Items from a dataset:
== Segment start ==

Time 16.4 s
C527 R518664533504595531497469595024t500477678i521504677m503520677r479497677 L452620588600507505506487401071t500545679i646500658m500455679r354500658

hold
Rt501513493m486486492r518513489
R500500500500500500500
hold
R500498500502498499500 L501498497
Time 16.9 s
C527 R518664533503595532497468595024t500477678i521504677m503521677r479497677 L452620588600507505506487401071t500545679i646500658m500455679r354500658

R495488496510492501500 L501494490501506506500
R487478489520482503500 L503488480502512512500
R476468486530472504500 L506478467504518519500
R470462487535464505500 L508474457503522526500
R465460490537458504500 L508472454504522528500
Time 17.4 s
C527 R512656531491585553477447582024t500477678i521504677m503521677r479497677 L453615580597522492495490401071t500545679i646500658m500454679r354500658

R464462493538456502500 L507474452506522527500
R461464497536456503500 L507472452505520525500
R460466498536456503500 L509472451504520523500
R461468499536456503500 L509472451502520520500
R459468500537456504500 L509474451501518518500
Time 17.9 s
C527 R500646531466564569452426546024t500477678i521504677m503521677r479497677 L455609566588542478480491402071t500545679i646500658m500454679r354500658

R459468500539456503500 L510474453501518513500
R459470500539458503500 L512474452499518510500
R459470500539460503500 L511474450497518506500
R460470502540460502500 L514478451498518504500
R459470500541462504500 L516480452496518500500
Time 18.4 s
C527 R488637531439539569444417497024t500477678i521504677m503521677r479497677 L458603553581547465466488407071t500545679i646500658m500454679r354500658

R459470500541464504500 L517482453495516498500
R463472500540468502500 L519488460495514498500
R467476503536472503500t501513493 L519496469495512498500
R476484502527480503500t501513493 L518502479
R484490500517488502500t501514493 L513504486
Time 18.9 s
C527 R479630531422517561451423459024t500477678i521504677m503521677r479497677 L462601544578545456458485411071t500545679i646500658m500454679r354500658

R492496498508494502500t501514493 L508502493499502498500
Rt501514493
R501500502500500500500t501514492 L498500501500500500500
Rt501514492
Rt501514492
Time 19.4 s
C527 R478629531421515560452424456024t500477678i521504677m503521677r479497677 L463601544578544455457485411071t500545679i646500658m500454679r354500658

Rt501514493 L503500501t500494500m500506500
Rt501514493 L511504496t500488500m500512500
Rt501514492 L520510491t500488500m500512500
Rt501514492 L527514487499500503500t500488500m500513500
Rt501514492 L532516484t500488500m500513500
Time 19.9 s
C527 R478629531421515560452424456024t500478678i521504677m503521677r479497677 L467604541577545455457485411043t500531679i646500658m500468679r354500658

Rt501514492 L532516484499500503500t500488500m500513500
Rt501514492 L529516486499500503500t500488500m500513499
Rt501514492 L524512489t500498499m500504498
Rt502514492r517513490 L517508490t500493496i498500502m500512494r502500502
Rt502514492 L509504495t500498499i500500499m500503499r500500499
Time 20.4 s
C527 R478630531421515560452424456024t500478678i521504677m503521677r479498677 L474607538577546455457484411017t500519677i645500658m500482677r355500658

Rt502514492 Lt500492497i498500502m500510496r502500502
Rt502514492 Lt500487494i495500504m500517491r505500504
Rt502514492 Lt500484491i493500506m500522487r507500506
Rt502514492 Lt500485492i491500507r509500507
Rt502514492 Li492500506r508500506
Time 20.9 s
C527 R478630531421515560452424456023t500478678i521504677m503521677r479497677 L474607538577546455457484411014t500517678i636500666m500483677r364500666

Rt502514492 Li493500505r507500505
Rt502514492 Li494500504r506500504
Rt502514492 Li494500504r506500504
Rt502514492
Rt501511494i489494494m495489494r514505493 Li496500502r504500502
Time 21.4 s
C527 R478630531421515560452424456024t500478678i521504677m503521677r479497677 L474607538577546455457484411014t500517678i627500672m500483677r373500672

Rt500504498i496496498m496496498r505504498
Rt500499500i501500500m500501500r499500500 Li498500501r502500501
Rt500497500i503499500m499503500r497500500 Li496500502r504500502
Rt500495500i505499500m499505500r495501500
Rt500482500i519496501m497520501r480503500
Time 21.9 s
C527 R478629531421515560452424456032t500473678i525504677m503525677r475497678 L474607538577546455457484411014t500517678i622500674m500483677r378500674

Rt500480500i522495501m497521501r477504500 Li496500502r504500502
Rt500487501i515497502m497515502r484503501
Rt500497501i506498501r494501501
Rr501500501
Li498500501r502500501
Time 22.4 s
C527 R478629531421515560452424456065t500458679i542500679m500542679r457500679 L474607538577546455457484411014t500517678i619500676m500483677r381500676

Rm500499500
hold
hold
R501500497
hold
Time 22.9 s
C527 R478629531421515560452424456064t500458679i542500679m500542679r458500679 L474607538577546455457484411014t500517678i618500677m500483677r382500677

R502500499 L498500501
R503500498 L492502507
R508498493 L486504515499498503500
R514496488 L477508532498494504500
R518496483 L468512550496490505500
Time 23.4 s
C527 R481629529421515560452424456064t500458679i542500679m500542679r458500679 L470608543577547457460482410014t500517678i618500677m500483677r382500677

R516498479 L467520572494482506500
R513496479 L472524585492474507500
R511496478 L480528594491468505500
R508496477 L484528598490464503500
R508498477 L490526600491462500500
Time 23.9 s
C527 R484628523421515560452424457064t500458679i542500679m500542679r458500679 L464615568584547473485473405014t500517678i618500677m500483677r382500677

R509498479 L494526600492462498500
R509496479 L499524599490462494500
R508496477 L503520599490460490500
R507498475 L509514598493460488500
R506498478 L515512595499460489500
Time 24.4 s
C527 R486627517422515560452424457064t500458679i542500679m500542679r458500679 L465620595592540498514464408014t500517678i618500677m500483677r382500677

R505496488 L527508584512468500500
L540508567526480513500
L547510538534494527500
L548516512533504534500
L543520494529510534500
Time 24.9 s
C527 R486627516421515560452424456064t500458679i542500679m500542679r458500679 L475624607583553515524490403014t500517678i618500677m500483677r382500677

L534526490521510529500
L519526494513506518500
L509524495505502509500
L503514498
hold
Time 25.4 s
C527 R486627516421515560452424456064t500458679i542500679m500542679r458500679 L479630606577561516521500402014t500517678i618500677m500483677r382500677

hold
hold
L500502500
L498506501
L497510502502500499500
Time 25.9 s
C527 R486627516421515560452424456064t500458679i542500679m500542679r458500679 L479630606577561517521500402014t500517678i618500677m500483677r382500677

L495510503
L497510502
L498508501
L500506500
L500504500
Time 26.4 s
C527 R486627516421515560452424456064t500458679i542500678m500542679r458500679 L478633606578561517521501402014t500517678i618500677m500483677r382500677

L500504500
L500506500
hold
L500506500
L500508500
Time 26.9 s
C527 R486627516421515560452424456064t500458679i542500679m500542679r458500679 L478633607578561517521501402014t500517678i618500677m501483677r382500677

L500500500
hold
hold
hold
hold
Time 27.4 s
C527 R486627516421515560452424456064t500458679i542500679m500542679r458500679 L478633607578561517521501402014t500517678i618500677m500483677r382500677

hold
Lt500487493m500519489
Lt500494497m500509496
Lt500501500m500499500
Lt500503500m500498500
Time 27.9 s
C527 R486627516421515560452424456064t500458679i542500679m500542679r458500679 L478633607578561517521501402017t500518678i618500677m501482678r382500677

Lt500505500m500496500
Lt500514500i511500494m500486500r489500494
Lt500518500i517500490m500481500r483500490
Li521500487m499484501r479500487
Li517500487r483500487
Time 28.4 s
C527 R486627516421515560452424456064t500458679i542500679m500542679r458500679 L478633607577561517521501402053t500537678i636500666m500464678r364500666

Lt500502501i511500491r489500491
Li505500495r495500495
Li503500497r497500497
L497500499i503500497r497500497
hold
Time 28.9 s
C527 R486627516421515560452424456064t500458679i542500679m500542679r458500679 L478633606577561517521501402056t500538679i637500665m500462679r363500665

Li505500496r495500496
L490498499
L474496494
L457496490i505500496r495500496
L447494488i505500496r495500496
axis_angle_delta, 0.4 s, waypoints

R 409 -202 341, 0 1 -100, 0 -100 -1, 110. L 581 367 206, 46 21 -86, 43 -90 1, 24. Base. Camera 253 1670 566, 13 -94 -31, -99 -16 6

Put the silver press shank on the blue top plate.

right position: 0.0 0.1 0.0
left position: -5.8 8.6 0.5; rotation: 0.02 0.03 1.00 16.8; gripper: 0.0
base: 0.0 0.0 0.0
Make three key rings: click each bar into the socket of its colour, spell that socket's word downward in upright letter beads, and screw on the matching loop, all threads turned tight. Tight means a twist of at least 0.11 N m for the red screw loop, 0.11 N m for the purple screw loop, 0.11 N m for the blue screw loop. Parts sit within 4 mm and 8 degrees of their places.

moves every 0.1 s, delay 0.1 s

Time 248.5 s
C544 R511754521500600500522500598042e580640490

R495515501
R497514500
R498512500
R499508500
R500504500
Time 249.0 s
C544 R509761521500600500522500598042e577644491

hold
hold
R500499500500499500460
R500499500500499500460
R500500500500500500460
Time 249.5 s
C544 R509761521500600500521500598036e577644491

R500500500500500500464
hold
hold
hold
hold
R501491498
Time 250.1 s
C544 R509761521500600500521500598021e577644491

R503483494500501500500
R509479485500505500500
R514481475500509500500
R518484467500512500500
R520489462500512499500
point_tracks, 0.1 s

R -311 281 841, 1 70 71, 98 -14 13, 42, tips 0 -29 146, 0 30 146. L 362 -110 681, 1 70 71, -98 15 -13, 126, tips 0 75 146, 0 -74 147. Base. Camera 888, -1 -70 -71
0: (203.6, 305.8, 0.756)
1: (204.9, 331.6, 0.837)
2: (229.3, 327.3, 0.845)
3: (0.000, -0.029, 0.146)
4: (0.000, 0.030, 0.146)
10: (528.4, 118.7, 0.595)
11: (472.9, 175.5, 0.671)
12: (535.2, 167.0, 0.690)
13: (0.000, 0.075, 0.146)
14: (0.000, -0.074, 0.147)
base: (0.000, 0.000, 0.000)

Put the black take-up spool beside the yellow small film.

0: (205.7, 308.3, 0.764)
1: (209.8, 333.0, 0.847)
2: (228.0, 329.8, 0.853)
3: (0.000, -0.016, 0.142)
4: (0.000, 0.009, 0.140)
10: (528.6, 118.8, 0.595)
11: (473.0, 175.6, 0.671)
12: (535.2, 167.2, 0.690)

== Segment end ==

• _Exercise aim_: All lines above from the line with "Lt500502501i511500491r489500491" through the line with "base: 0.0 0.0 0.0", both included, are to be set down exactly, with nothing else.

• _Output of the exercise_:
Lt500502501i511500491r489500491
Li505500495r495500495
Li503500497r497500497
L497500499i503500497r497500497
hold
Time 28.9 s
C527 R486627516421515560452424456064t500458679i542500679m500542679r458500679 L478633606577561517521501402056t500538679i637500665m500462679r363500665

Li505500496r495500496
L490498499
L474496494
L457496490i505500496r495500496
L447494488i505500496r495500496
axis_angle_delta, 0.4 s, waypoints

R 409 -202 341, 0 1 -100, 0 -100 -1, 110. L 581 367 206, 46 21 -86, 43 -90 1, 24. Base. Camera 253 1670 566, 13 -94 -31, -99 -16 6

Put the silver press shank on the blue top plate.

right position: 0.0 0.1 0.0
left position: -5.8 8.6 0.5; rotation: 0.02 0.03 1.00 16.8; gripper: 0.0
base: 0.0 0.0 0.0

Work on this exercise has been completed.